Why Child Marriage Still Thrives
India has widespread awareness of child marriage laws, yet thousands of illegal marriages go unreported daily due to fear, patriarchy and institutional failure, demanding urgent accountability;
As per the data by the National Crime Bureau Records and Census 2011, between 2018 and 2022, three children were pushed into marriage every minute, and only three of these cases were ever reported. While the sheer number of child marriages is alarming, what’s truly chilling is the silence that surrounds them. Out of 4,442 child marriages conducted every day, just three were reported. This means that over four thousand girls in our country are forced daily into lives that remain a crime, a tradition, a challenge, and a failure. A crime we collectively commit, a tradition which communities refuse to abandon, a challenge for every stakeholder fighting to end it, and a failure of a society still unable to offer its children a life of justice and opportunity.
Child marriage is a punishable offence under India’s Prohibition of Child Marriage Act, 2006, which penalises not just those who solemnise such marriages but also anyone who aids, abets, or permits them. Yet, these numbers tell a different story. A story that is grim and hopeless. They tell us that child marriage continues to be celebrated and committed across most parts of the country, in every season and religion. And where it cannot be celebrated with lights and loudness, it happens behind closed doors. Clandestinely but consistently. Society refuses to acknowledge it as a crime, let alone report it.
But why this apathy? Why this refusal to see child marriage for what it is — child rape? It is a disturbing imagery of a long-surviving tradition, but that is precisely what it represents. When a child is married, she is celebrated only to be raped and abused for the rest of her childhood. The perpetrator may be a few years older or decades apart in age, but the ordeal remains the same.
A recent report by India Child Protection’s C-LAB for Children, Tipping Point to Zero: Evidence Towards a Child Marriage Free India, revealed some telling facts. It found near-universal awareness among people about child marriage laws. This in itself is a remarkable achievement for India. In a world where many nations still grapple with the basics of outlawing child marriage, India not only has a strong legal framework but also widespread awareness of it. Yet, if ignorance is not the reason, what stops villages and communities from reporting the crime?

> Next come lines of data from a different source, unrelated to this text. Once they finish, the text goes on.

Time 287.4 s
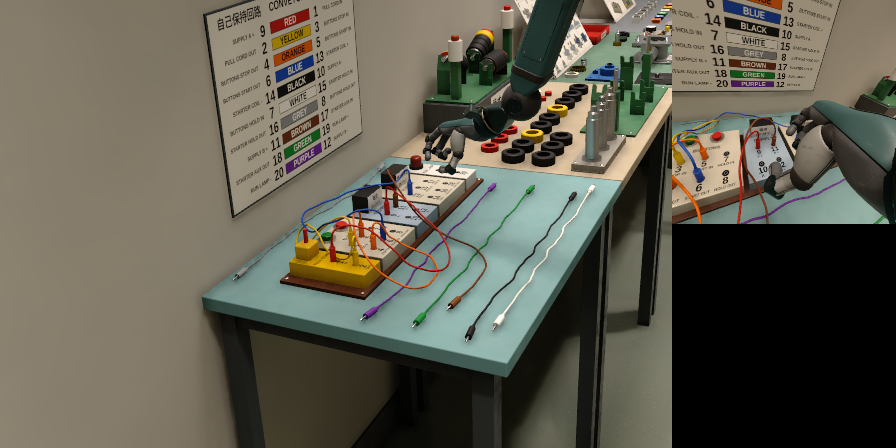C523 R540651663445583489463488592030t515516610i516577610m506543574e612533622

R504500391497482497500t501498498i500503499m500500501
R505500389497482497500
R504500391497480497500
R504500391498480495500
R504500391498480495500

Reporting Not an Act of Courage but of Defiance
The report by India Child Protection, a partner of India’s largest NGO network Just Rights for Children, revealed several encouraging signs of a changing India, and some startling realities. One of the most striking findings was that 83 per cent of respondents across five states surveyed identified social stigma as the biggest barrier to reporting child marriages.
In many communities, approaching the police or authorities is not seen as an act of courage but as one of defiance. A family that marries off their child is often protected by silence, while the one who reports such a marriage is ostracised, branded a traitor, and isolated. The risk of social exclusion far outweighs the faint promise of justice. For many, silence becomes a survival strategy.

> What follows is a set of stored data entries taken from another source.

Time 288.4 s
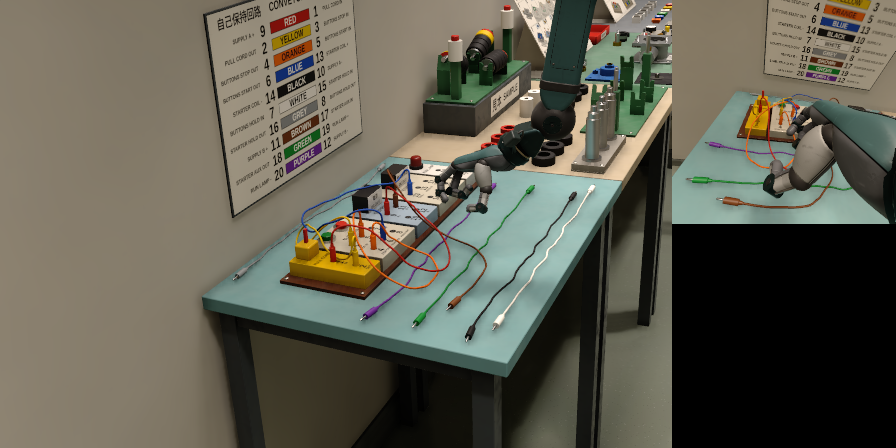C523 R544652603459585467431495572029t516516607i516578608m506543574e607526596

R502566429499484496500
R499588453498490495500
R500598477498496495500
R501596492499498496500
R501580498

Patriarchy in Front of the Society, Within Our Psyche, and Behind the Police Desk
Child marriage has thrived for centuries on the strength of patriarchy. Even today, though laws exist, patriarchy continues to breathe freely. It thrives in our families, in our communities, and even within those meant to uphold the law. Many officers, especially in rural areas, view child marriage not as exploitation but as “protection,” a way to secure a girl’s future or avoid social dishonour. This deeply ingrained mindset allows the crime to continue under the garb of culture and morality. When patriarchy dons a uniform, law becomes powerless.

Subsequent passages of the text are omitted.